Health care added 107.6 thousand jobs primarily in physician services, hospitals and social services. Private school education added 22.3 thousand jobs and state and local government education another 4.4 thousand jobs. Leisure and hospitality added 50.2 thousand jobs, but with 75 percent of the jobs at restaurants: 37.3 thousand of 50.2 thousand jobs. Slightly 60 percent of new jobs in Ohio came from just two professional services, management of companies and health care. Including the jobs from leisure and hospitality adds another 20 percent. Add 8 percent more for private schools.

Those with college and professional degree skills specialized in computing, accounting, finance and health care have the best chance of finding self supporting work. Employment in health care tends to be widely dispersed geographically given the need for patients to visit doctors and clinics. Ohio has kept up well with health care employment and wisely took the Medicaid expansion. However, more and more of professional and technical services can be delivered electronically, which allows them to be produced and delivered from any other state.
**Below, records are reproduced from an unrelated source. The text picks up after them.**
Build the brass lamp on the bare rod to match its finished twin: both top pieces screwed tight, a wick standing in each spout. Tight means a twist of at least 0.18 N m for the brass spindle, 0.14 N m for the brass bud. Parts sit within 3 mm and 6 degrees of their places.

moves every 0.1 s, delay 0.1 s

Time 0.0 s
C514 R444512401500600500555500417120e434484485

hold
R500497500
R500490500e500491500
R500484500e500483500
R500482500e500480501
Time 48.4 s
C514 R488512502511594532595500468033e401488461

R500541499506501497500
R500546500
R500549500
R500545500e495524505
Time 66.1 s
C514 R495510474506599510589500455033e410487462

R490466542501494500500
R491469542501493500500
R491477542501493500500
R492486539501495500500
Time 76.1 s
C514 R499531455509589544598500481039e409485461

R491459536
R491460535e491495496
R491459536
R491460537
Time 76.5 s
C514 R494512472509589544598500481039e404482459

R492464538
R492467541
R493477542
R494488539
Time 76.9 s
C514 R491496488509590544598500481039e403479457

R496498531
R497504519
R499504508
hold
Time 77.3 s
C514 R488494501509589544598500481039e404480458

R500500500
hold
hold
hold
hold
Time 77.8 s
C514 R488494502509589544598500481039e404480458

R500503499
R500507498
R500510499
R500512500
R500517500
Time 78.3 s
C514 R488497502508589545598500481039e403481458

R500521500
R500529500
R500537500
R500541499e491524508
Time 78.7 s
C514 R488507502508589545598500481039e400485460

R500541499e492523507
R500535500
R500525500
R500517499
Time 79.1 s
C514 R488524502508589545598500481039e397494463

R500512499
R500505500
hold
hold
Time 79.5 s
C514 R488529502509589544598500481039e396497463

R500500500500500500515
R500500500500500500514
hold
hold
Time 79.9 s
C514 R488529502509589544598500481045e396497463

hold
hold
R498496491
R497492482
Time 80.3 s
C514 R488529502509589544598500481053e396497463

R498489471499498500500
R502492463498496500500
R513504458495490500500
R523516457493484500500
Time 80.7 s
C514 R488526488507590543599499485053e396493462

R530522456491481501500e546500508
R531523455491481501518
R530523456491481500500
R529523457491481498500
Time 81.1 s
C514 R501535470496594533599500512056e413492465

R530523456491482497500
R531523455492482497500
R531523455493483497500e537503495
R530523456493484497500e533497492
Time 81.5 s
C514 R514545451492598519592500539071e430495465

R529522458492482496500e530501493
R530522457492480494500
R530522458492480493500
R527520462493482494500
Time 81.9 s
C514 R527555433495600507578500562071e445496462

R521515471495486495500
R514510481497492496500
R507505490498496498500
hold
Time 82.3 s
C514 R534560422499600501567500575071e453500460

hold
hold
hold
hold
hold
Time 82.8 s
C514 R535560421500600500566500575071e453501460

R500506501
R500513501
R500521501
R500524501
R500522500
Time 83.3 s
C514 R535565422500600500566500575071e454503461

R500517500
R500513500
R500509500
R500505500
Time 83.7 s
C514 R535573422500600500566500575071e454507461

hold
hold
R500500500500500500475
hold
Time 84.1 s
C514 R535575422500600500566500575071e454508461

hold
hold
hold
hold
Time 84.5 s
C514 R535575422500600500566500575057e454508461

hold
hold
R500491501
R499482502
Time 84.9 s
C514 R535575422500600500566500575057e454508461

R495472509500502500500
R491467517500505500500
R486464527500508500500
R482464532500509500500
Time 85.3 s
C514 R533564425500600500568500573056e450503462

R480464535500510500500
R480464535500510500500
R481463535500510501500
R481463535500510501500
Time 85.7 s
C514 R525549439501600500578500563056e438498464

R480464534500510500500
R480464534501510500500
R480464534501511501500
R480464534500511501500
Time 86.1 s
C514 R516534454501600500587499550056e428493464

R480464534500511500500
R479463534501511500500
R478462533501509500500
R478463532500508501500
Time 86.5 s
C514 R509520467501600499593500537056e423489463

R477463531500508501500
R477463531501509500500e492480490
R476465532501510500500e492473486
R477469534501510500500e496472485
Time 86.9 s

Electronic delivery of professional services puts the states in competition for these jobs. In the national economy professional and technical services make up 6.15 percent of jobs, but only 4.69 percent in Ohio in 2016. For the years from 2007 to 2016 Ohio ranks 30th for job gains in professional services among the fifty states and the District of Columbia.

The average annual growth rate of statewide establishment employment since 2007 comes to .11 percent, far below the national average. Jobs in services like retail, publishing, telecommunications, finance and real estate do poorly in the national economy, but they lag even more in Ohio. For those in Ohio with high school degree skills the options are few.

The limited number of service sectors generating a net increase of jobs significantly lowers prospects for statewide job growth. It guarantees that health care employment must grow for Ohio to have a statewide increase of jobs. Computer design and related service jobs in Ohio have 1 percent of statewide employment, up from .8 percent in 2007, but still only 59 thousand jobs. Computer design and related services have 1.5 percent of national employment. Otherwise restaurants will have to provide thousands of new jobs a year to maintain even modest job growth

The idea people can finish high school and find career employment or self-supporting work breaks down day by day while business has started complaining of labor shortages. Politicians suggest a few bromides, but they offer nothing to solve the dismal record of Ohio jobs.

Note (1) All job and employment number citations are from the Bureau of Labor Statistics, United States Department of Labor, Current Employment Survey. No exceptions.